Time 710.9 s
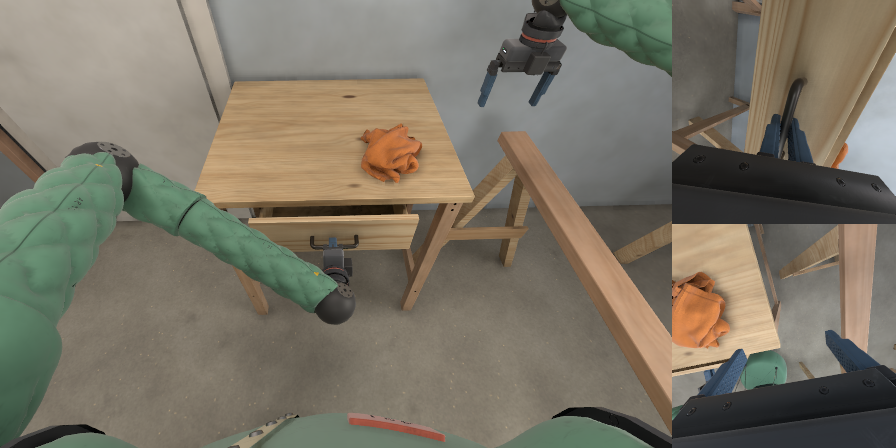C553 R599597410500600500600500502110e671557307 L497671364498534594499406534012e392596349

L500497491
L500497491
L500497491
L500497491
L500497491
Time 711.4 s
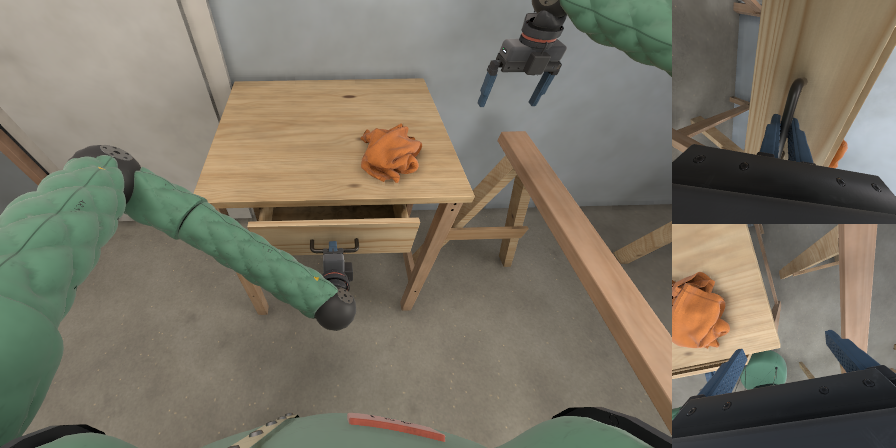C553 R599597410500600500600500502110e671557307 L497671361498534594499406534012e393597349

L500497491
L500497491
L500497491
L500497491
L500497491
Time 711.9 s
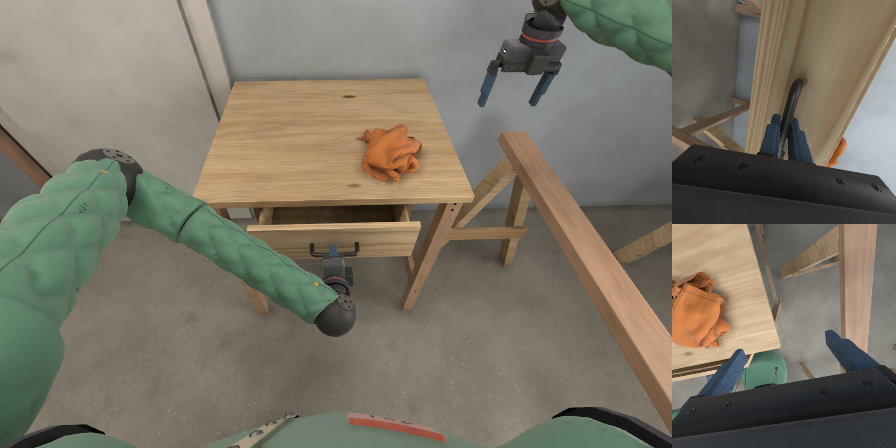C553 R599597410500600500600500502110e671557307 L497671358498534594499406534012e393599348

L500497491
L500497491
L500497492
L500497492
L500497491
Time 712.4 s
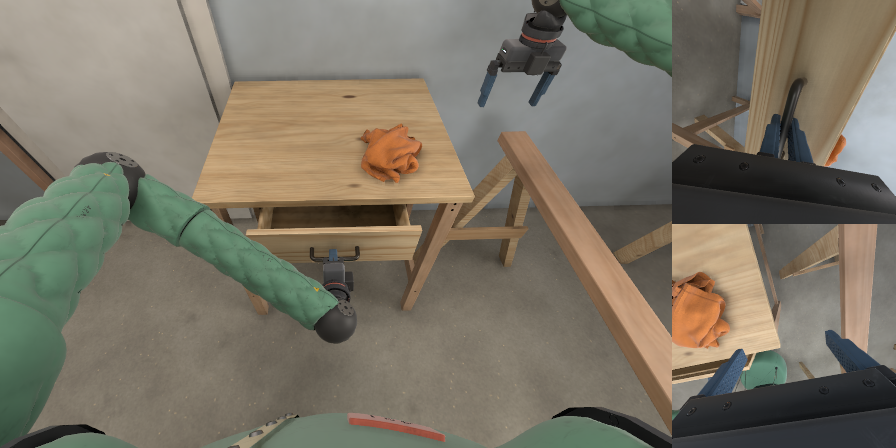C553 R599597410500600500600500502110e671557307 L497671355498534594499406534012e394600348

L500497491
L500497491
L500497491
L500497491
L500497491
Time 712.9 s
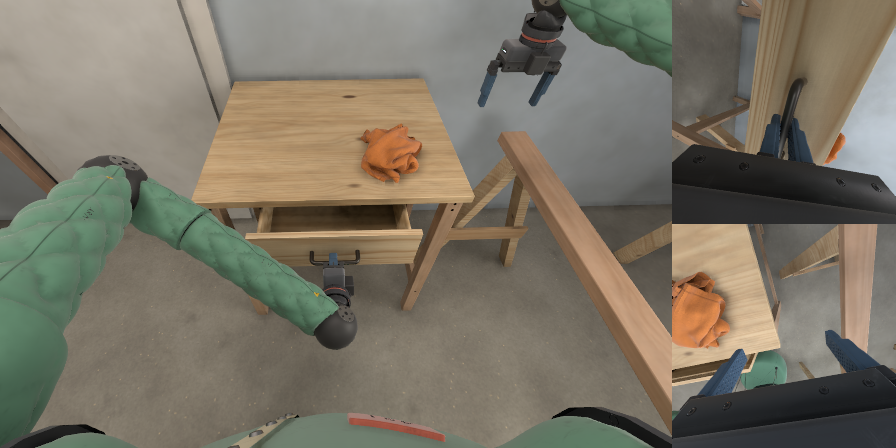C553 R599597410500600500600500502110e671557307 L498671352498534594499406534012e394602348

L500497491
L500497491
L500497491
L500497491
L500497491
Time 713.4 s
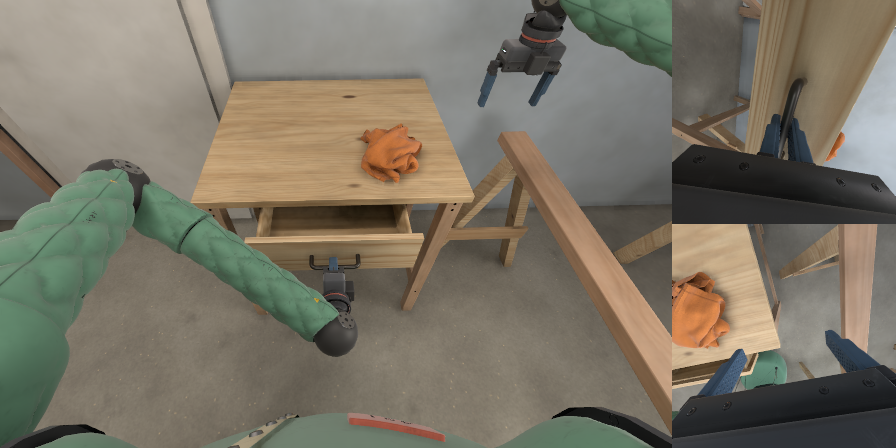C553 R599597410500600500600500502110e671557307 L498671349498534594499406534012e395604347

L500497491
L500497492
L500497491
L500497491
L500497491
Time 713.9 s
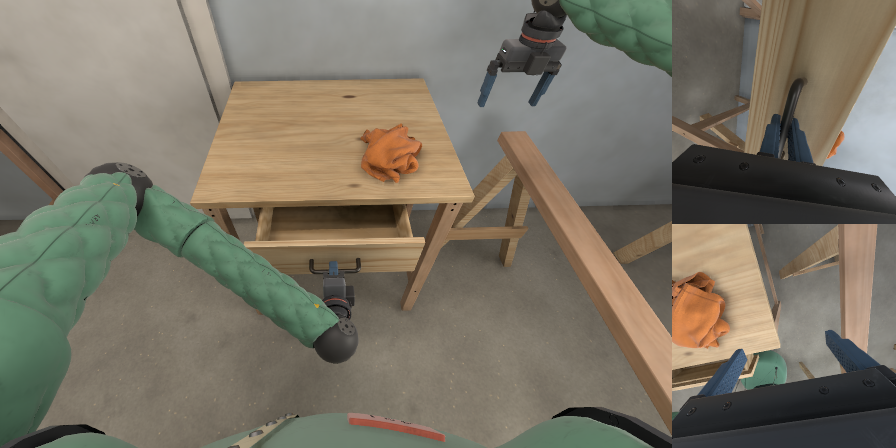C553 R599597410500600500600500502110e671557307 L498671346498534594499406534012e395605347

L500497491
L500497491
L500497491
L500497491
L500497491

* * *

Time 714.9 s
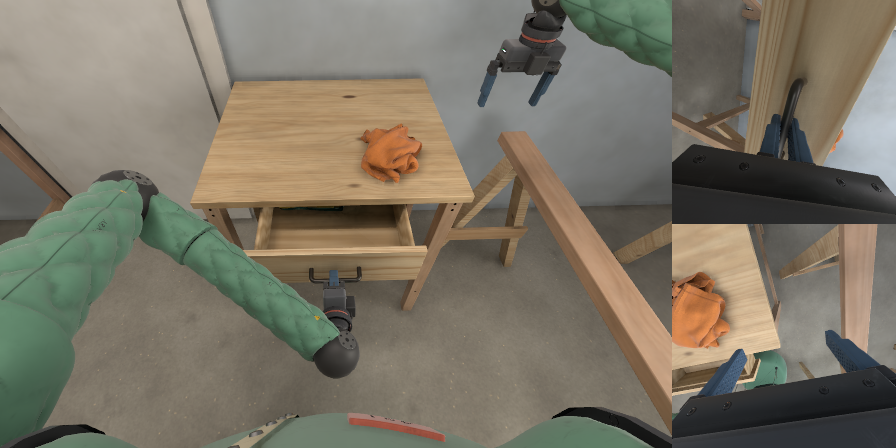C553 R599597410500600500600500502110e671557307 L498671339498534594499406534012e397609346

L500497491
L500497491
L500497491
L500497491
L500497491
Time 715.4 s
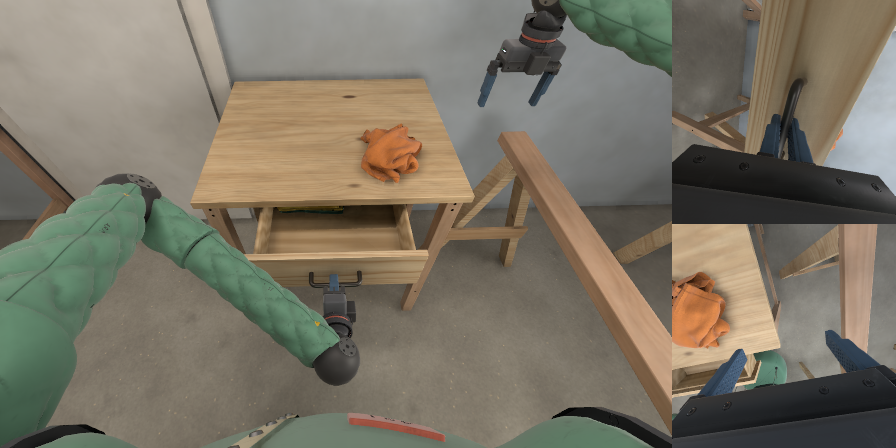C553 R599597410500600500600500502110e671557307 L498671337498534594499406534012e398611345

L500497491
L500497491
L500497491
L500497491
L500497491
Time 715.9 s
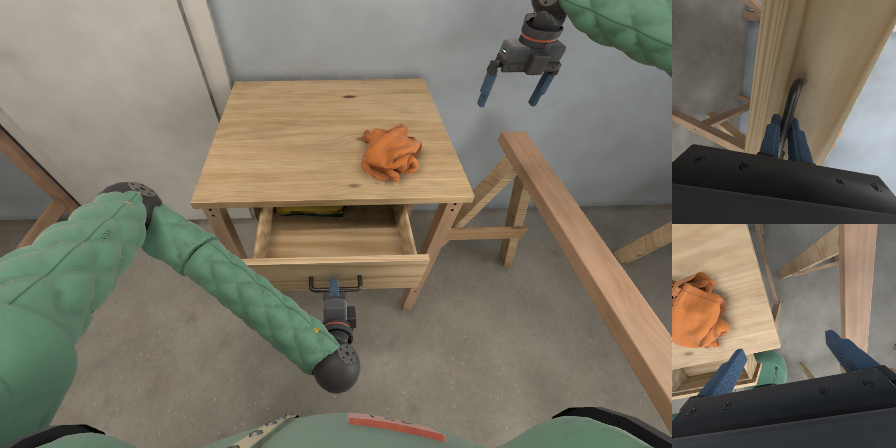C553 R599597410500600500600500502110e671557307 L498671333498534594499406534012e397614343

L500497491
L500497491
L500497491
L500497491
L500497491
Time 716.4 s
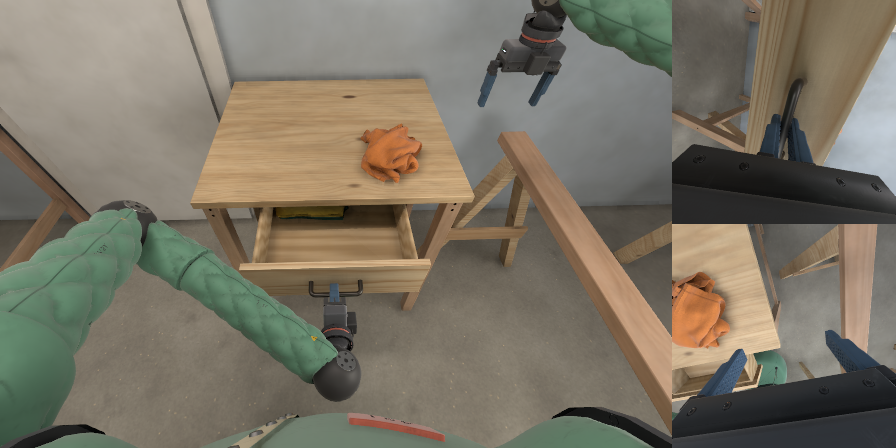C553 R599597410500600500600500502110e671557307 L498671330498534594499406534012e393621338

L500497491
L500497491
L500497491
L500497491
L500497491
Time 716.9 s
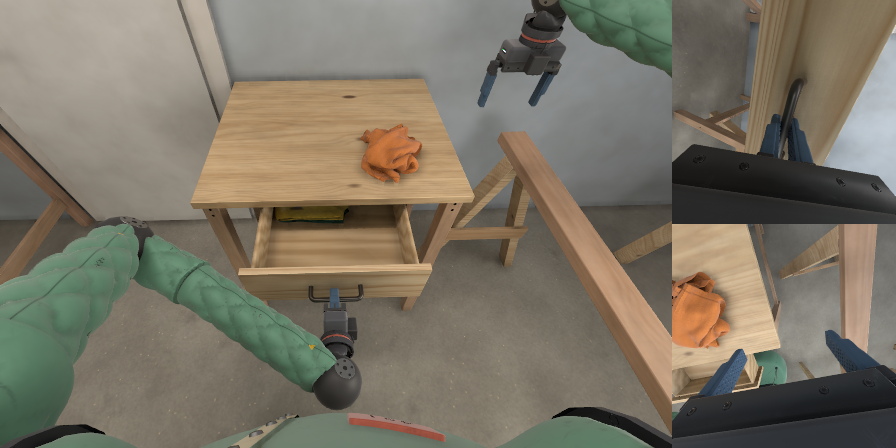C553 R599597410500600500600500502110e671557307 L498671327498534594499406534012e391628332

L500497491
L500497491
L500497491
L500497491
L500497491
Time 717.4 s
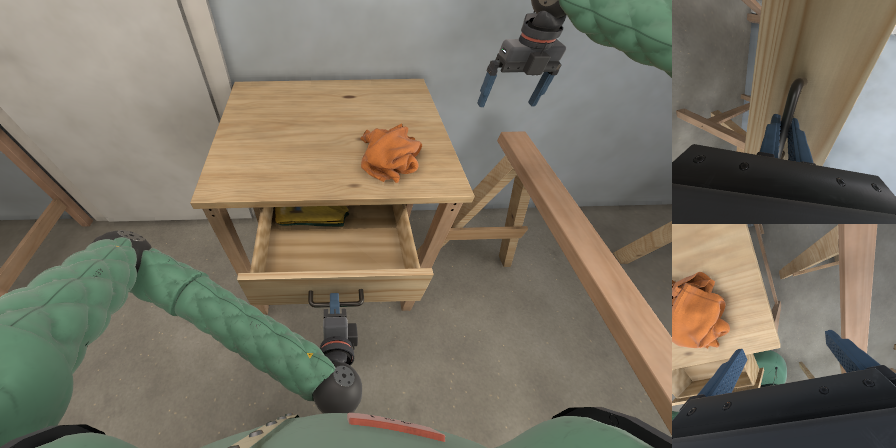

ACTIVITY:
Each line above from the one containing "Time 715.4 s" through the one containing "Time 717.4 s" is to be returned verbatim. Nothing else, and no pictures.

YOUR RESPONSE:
Time 715.4 s
C553 R599597410500600500600500502110e671557307 L498671337498534594499406534012e398611345

L500497491
L500497491
L500497491
L500497491
L500497491
Time 715.9 s
C553 R599597410500600500600500502110e671557307 L498671333498534594499406534012e397614343

L500497491
L500497491
L500497491
L500497491
L500497491
Time 716.4 s
C553 R599597410500600500600500502110e671557307 L498671330498534594499406534012e393621338

L500497491
L500497491
L500497491
L500497491
L500497491
Time 716.9 s
C553 R599597410500600500600500502110e671557307 L498671327498534594499406534012e391628332

L500497491
L500497491
L500497491
L500497491
L500497491
Time 717.4 s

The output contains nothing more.